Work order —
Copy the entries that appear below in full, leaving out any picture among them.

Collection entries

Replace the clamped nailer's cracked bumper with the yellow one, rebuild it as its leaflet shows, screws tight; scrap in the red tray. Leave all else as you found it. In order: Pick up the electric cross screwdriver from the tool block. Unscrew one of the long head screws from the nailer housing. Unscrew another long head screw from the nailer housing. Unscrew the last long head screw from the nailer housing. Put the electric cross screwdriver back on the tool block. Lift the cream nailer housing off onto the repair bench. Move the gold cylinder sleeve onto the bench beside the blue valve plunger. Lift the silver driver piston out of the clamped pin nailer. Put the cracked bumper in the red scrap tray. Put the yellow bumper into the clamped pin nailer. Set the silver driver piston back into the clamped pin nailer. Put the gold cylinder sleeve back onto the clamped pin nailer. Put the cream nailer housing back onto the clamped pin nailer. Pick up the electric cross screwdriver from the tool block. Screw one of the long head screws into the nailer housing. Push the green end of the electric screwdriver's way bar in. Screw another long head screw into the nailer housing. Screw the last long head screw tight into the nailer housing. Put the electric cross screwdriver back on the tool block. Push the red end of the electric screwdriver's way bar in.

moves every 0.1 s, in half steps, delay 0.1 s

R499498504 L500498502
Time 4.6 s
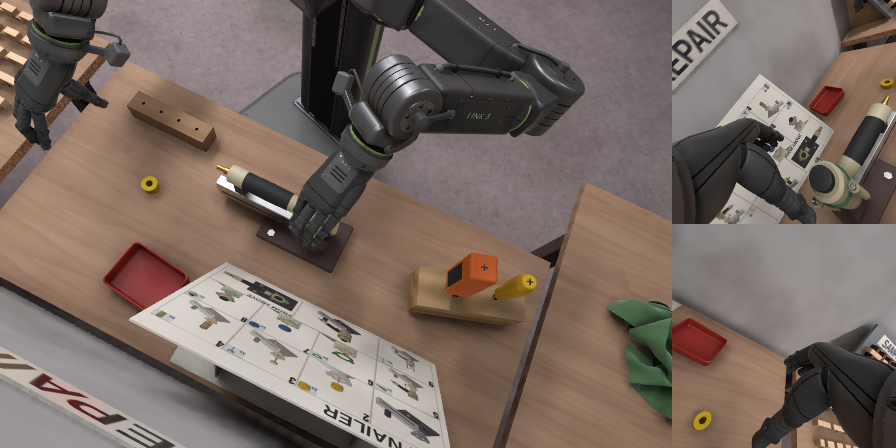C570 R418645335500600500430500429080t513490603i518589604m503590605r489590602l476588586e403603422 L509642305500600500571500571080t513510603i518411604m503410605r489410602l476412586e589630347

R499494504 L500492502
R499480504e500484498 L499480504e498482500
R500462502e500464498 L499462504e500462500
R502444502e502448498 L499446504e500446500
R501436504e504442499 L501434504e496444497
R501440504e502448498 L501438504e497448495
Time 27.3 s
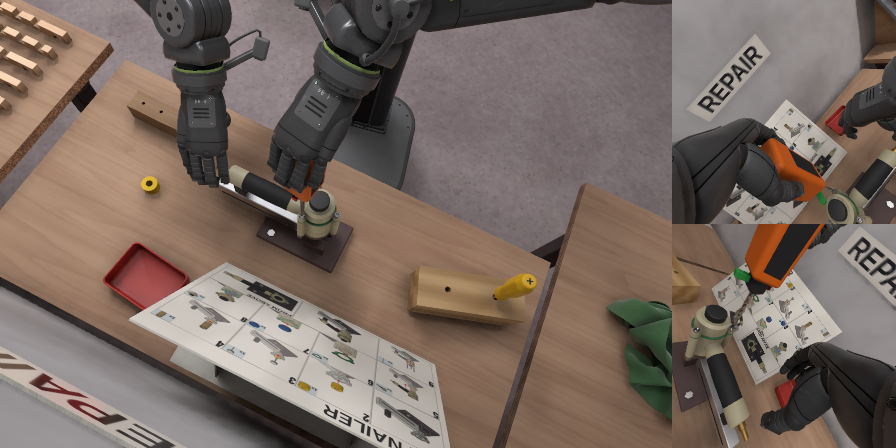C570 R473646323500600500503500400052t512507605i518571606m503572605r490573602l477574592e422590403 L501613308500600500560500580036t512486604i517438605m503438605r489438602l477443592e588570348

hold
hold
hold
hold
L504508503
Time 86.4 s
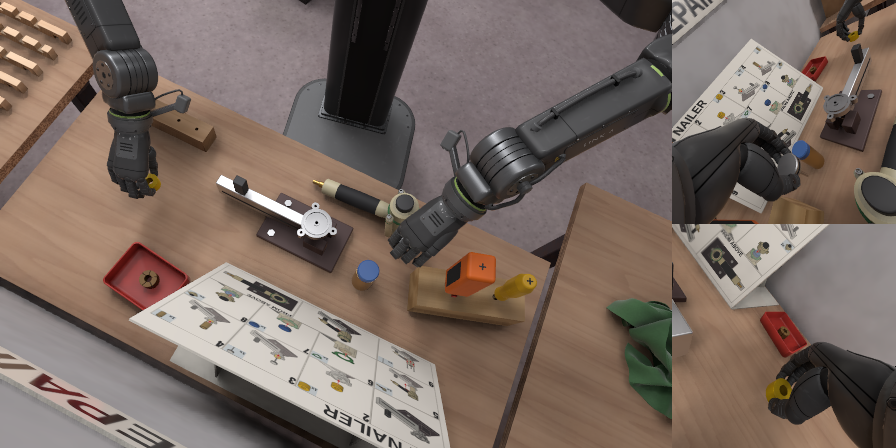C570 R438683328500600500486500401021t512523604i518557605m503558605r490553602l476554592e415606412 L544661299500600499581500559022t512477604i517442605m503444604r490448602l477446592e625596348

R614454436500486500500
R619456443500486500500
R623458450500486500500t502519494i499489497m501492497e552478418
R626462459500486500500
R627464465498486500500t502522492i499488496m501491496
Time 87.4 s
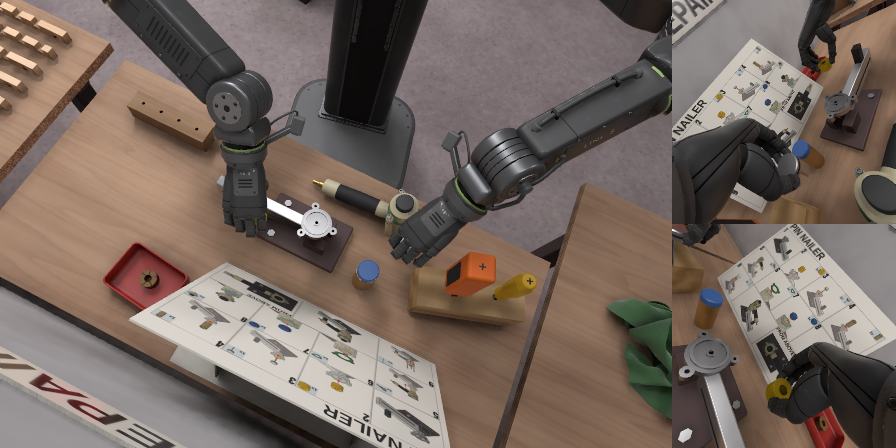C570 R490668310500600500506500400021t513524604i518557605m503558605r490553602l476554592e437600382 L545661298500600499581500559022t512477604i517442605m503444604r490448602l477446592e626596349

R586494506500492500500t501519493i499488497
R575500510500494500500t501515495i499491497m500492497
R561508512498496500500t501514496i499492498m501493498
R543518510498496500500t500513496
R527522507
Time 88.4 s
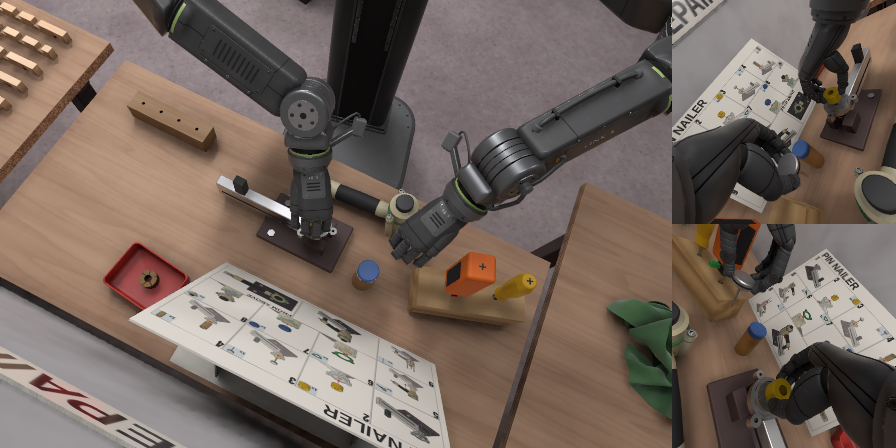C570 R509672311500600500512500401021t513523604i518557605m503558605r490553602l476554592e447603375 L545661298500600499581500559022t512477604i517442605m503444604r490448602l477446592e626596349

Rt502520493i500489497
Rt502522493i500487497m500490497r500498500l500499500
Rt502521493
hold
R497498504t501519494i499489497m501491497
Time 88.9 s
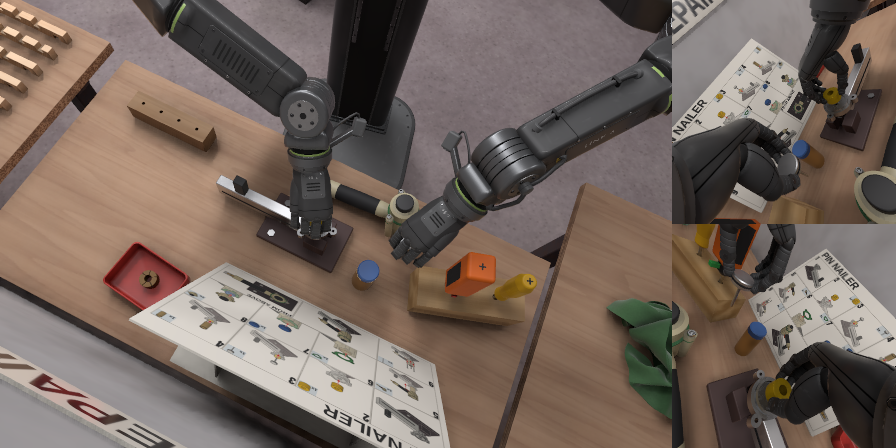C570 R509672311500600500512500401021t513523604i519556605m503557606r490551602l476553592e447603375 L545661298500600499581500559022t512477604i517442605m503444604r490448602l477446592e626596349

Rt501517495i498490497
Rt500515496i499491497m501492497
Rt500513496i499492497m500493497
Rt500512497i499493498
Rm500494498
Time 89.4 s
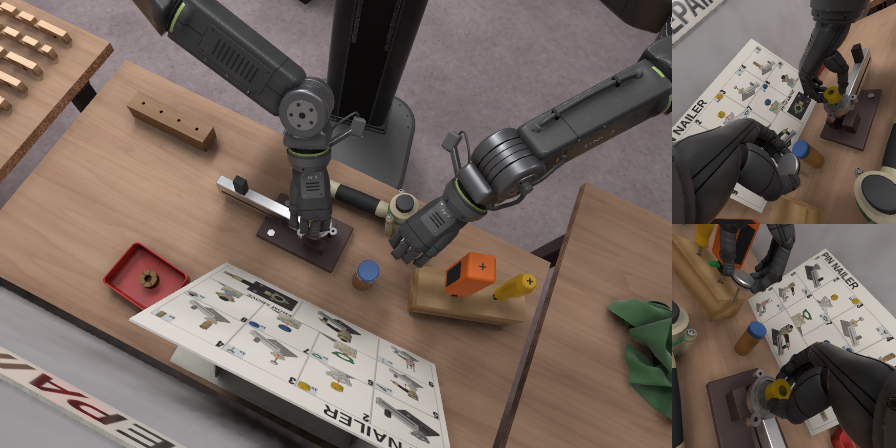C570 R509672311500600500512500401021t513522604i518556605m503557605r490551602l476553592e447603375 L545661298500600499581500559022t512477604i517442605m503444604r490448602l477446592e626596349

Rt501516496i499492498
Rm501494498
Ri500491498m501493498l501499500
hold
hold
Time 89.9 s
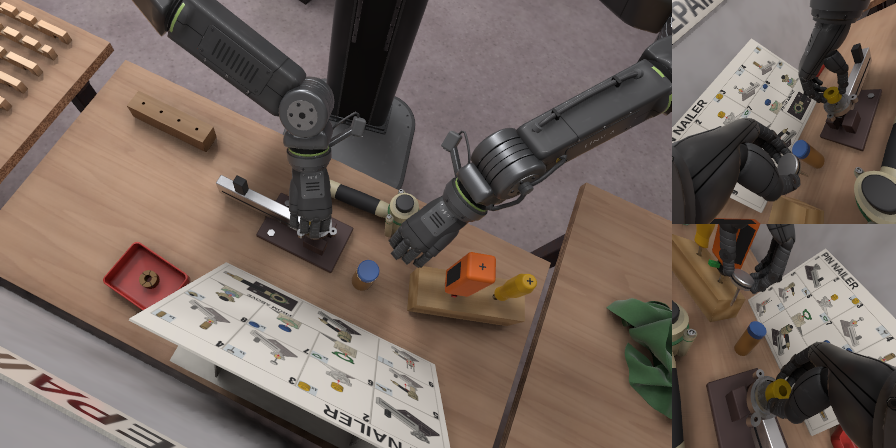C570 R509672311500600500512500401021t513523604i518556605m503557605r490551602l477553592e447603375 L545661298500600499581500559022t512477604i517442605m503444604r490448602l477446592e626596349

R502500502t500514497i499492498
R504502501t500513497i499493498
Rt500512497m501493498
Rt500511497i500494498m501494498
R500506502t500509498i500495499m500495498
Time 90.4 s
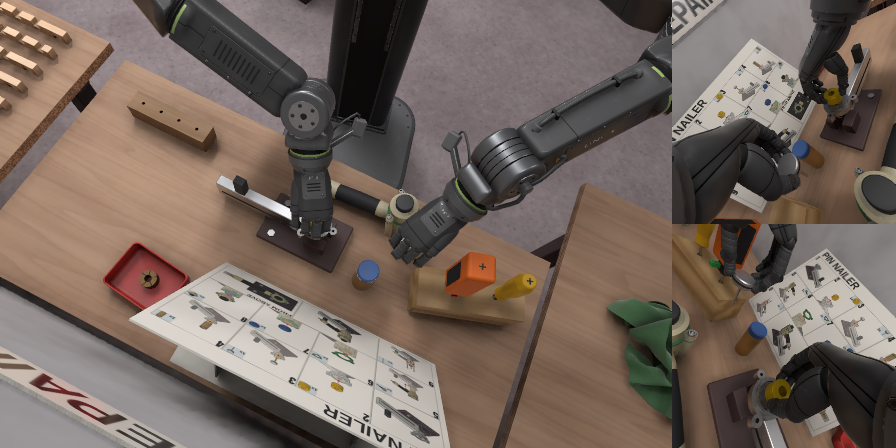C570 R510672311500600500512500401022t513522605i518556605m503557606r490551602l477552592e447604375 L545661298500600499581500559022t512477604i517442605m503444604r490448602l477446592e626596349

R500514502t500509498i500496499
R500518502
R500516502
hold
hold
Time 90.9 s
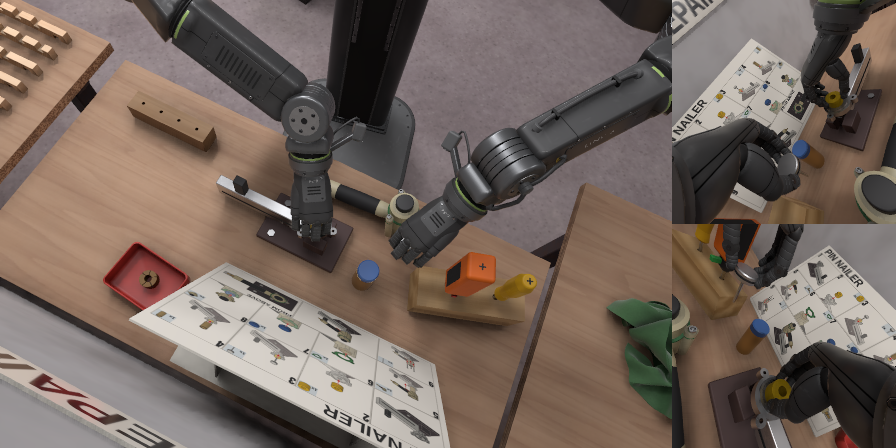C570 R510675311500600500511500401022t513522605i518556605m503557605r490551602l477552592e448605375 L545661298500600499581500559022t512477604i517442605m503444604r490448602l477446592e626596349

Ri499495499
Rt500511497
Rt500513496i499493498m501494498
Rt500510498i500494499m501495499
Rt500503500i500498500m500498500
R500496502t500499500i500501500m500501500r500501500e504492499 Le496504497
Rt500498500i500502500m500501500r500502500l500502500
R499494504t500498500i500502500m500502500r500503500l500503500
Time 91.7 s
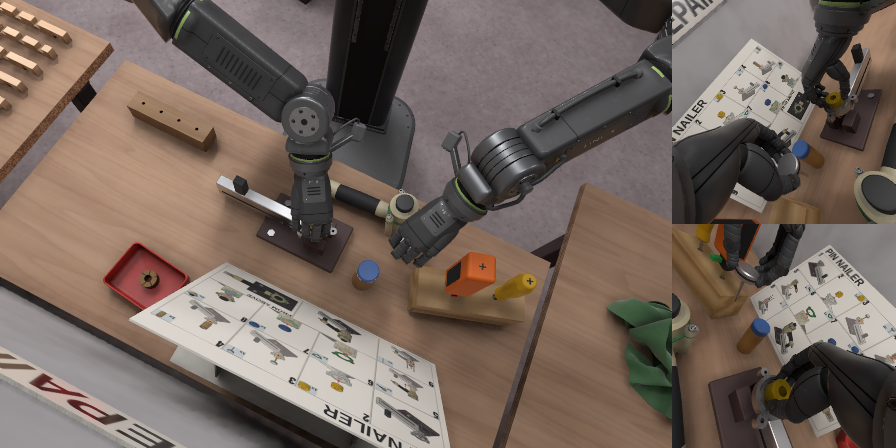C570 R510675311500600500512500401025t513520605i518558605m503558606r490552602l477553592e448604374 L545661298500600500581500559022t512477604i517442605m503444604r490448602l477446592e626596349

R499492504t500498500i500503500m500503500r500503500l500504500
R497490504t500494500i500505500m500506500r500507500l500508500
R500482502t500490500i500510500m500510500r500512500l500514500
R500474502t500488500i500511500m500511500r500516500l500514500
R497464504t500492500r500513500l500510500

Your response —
Replace the clamped nailer's cracked bumper with the yellow one, rebuild it as its leaflet shows, screws tight; scrap in the red tray. Leave all else as you found it. In order: Pick up the electric cross screwdriver from the tool block. Unscrew one of the long head screws from the nailer housing. Unscrew another long head screw from the nailer housing. Unscrew the last long head screw from the nailer housing. Put the electric cross screwdriver back on the tool block. Lift the cream nailer housing off onto the repair bench. Move the gold cylinder sleeve onto the bench beside the blue valve plunger. Lift the silver driver piston out of the clamped pin nailer. Put the cracked bumper in the red scrap tray. Put the yellow bumper into the clamped pin nailer. Set the silver driver piston back into the clamped pin nailer. Put the gold cylinder sleeve back onto the clamped pin nailer. Put the cream nailer housing back onto the clamped pin nailer. Pick up the electric cross screwdriver from the tool block. Screw one of the long head screws into the nailer housing. Push the green end of the electric screwdriver's way bar in. Screw another long head screw into the nailer housing. Screw the last long head screw tight into the nailer housing. Put the electric cross screwdriver back on the tool block. Push the red end of the electric screwdriver's way bar in.

moves every 0.1 s, in half steps, delay 0.1 s

R499498504 L500498502
Time 4.6 s
C570 R418645335500600500430500429080t513490603i518589604m503590605r489590602l476588586e403603422 L509642305500600500571500571080t513510603i518411604m503410605r489410602l476412586e589630347

R499494504 L500492502
R499480504e500484498 L499480504e498482500
R500462502e500464498 L499462504e500462500
R502444502e502448498 L499446504e500446500
R501436504e504442499 L501434504e496444497
R501440504e502448498 L501438504e497448495
Time 27.3 s
C570 R473646323500600500503500400052t512507605i518571606m503572605r490573602l477574592e422590403 L501613308500600500560500580036t512486604i517438605m503438605r489438602l477443592e588570348

hold
hold
hold
hold
L504508503
Time 86.4 s
C570 R438683328500600500486500401021t512523604i518557605m503558605r490553602l476554592e415606412 L544661299500600499581500559022t512477604i517442605m503444604r490448602l477446592e625596348

R614454436500486500500
R619456443500486500500
R623458450500486500500t502519494i499489497m501492497e552478418
R626462459500486500500
R627464465498486500500t502522492i499488496m501491496
Time 87.4 s
C570 R490668310500600500506500400021t513524604i518557605m503558605r490553602l476554592e437600382 L545661298500600499581500559022t512477604i517442605m503444604r490448602l477446592e626596349

R586494506500492500500t501519493i499488497
R575500510500494500500t501515495i499491497m500492497
R561508512498496500500t501514496i499492498m501493498
R543518510498496500500t500513496
R527522507
Time 88.4 s
C570 R509672311500600500512500401021t513523604i518557605m503558605r490553602l476554592e447603375 L545661298500600499581500559022t512477604i517442605m503444604r490448602l477446592e626596349

Rt502520493i500489497
Rt502522493i500487497m500490497r500498500l500499500
Rt502521493
hold
R497498504t501519494i499489497m501491497
Time 88.9 s
C570 R509672311500600500512500401021t513523604i519556605m503557606r490551602l476553592e447603375 L545661298500600499581500559022t512477604i517442605m503444604r490448602l477446592e626596349

Rt501517495i498490497
Rt500515496i499491497m501492497
Rt500513496i499492497m500493497
Rt500512497i499493498
Rm500494498
Time 89.4 s
C570 R509672311500600500512500401021t513522604i518556605m503557605r490551602l476553592e447603375 L545661298500600499581500559022t512477604i517442605m503444604r490448602l477446592e626596349

Rt501516496i499492498
Rm501494498
Ri500491498m501493498l501499500
hold
hold
Time 89.9 s
C570 R509672311500600500512500401021t513523604i518556605m503557605r490551602l477553592e447603375 L545661298500600499581500559022t512477604i517442605m503444604r490448602l477446592e626596349

R502500502t500514497i499492498
R504502501t500513497i499493498
Rt500512497m501493498
Rt500511497i500494498m501494498
R500506502t500509498i500495499m500495498
Time 90.4 s
C570 R510672311500600500512500401022t513522605i518556605m503557606r490551602l477552592e447604375 L545661298500600499581500559022t512477604i517442605m503444604r490448602l477446592e626596349

R500514502t500509498i500496499
R500518502
R500516502
hold
hold
Time 90.9 s
C570 R510675311500600500511500401022t513522605i518556605m503557605r490551602l477552592e448605375 L545661298500600499581500559022t512477604i517442605m503444604r490448602l477446592e626596349

Ri499495499
Rt500511497
Rt500513496i499493498m501494498
Rt500510498i500494499m501495499
Rt500503500i500498500m500498500
R500496502t500499500i500501500m500501500r500501500e504492499 Le496504497
Rt500498500i500502500m500501500r500502500l500502500
R499494504t500498500i500502500m500502500r500503500l500503500
Time 91.7 s
C570 R510675311500600500512500401025t513520605i518558605m503558606r490552602l477553592e448604374 L545661298500600500581500559022t512477604i517442605m503444604r490448602l477446592e626596349

R499492504t500498500i500503500m500503500r500503500l500504500
R497490504t500494500i500505500m500506500r500507500l500508500
R500482502t500490500i500510500m500510500r500512500l500514500
R500474502t500488500i500511500m500511500r500516500l500514500
R497464504t500492500r500513500l500510500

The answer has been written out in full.